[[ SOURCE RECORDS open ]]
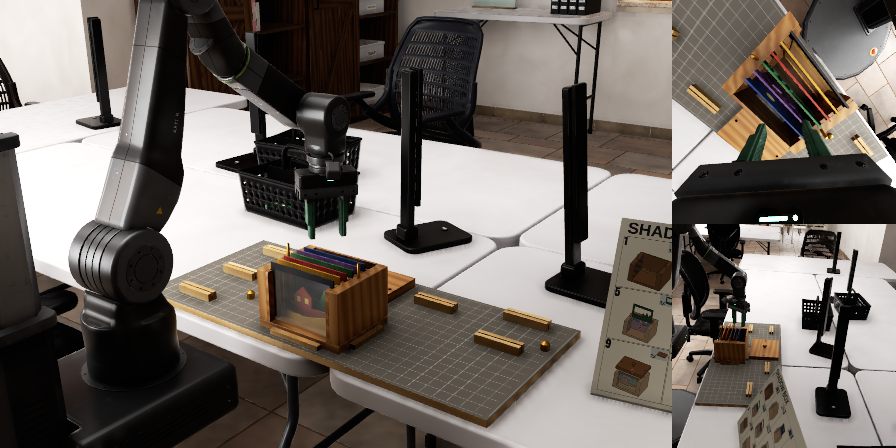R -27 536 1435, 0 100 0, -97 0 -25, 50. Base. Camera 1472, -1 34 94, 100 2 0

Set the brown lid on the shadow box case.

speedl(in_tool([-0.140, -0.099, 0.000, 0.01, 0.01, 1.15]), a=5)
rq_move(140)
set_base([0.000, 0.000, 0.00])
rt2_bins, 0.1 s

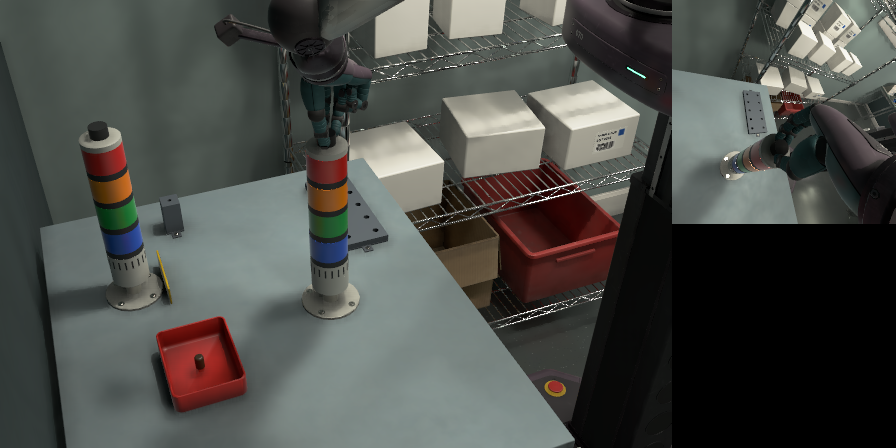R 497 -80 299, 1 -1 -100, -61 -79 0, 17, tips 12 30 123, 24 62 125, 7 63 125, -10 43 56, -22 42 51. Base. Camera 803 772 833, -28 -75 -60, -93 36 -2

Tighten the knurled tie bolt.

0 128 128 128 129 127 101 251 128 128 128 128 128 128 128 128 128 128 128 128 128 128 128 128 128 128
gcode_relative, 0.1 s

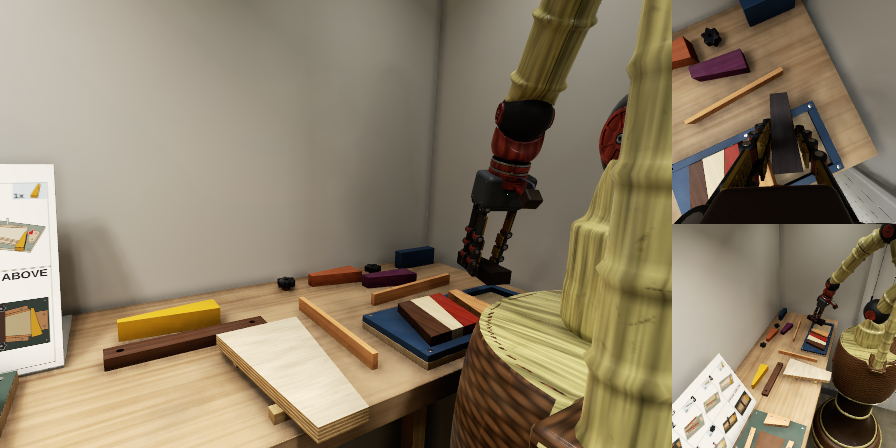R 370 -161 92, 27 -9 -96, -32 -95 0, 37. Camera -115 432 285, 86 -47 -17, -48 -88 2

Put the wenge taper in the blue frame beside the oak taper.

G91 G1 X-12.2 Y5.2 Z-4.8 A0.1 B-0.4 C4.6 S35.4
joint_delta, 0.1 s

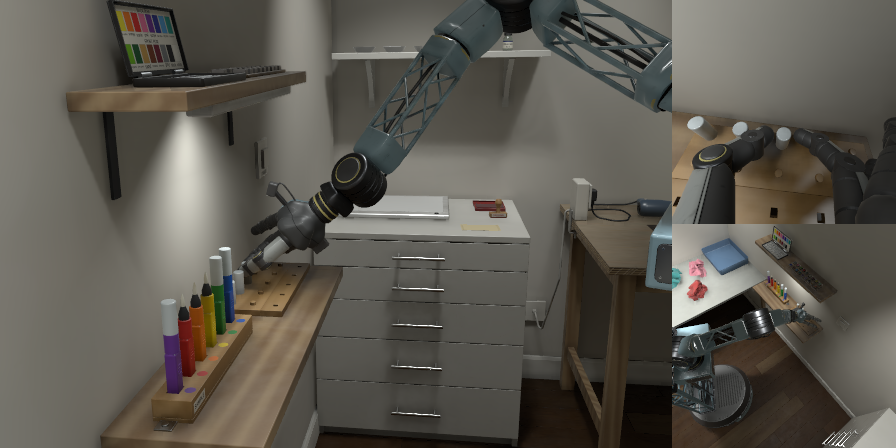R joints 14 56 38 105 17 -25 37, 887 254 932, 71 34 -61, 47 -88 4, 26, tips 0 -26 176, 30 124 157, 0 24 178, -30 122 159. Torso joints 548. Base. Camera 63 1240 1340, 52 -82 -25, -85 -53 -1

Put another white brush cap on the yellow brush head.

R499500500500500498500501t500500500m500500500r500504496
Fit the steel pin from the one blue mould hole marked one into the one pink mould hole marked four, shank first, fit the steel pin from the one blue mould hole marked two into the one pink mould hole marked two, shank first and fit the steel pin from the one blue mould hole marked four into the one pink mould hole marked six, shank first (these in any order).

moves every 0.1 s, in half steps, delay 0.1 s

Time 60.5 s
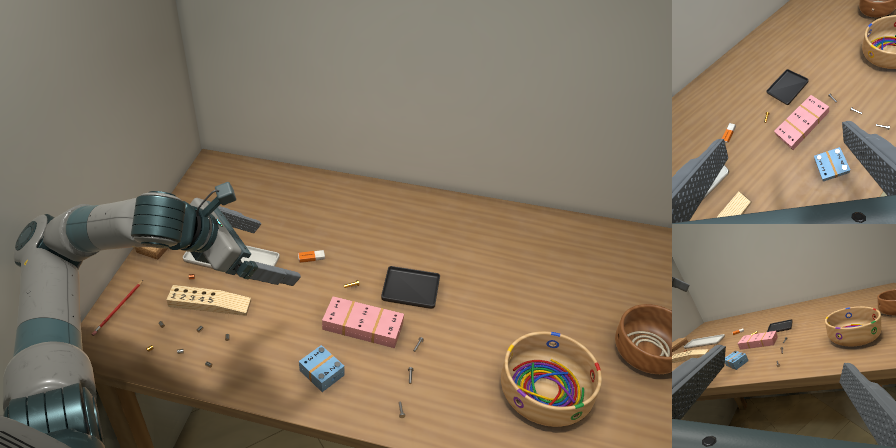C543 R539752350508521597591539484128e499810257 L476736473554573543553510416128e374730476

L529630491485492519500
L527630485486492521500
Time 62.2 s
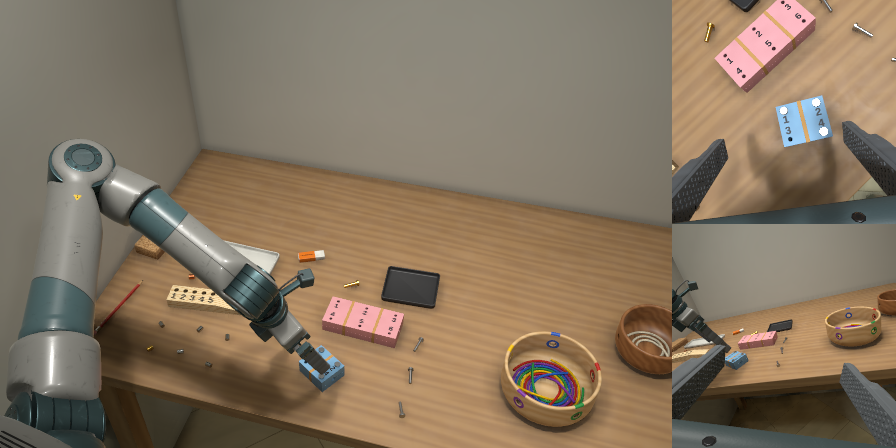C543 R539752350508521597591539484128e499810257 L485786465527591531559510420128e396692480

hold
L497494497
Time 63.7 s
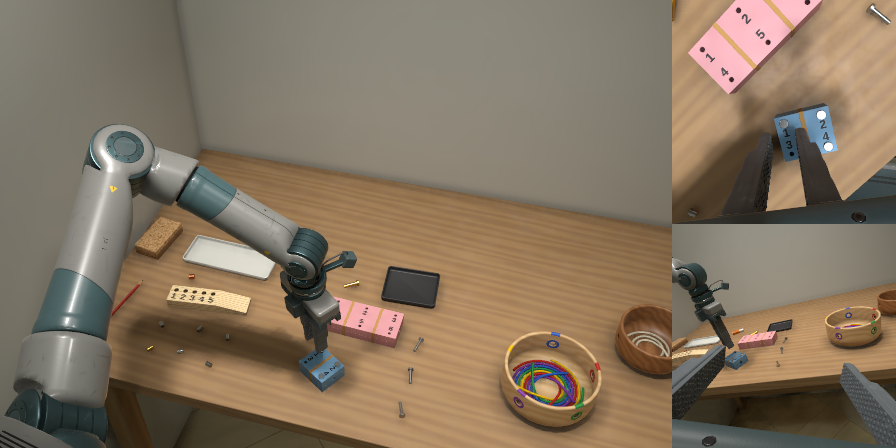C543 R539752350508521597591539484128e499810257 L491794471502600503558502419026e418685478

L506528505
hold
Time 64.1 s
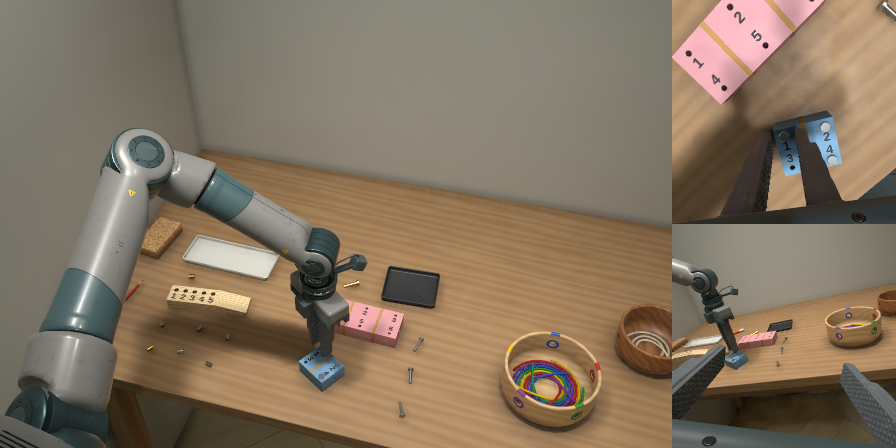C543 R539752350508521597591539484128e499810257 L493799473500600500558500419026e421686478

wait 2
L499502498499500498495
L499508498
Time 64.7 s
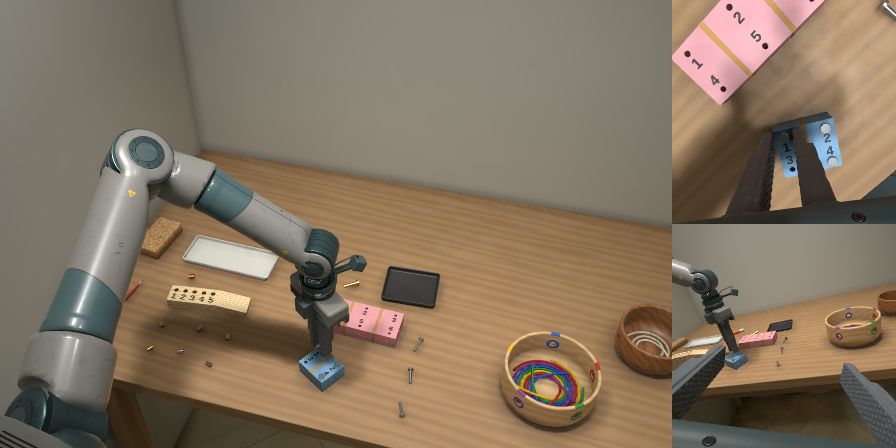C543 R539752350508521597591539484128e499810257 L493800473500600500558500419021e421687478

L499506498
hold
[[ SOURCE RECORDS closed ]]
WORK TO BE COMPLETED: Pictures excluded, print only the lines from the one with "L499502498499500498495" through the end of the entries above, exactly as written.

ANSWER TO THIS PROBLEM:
L499502498499500498495
L499508498
Time 64.7 s
C543 R539752350508521597591539484128e499810257 L493800473500600500558500419021e421687478

L499506498
hold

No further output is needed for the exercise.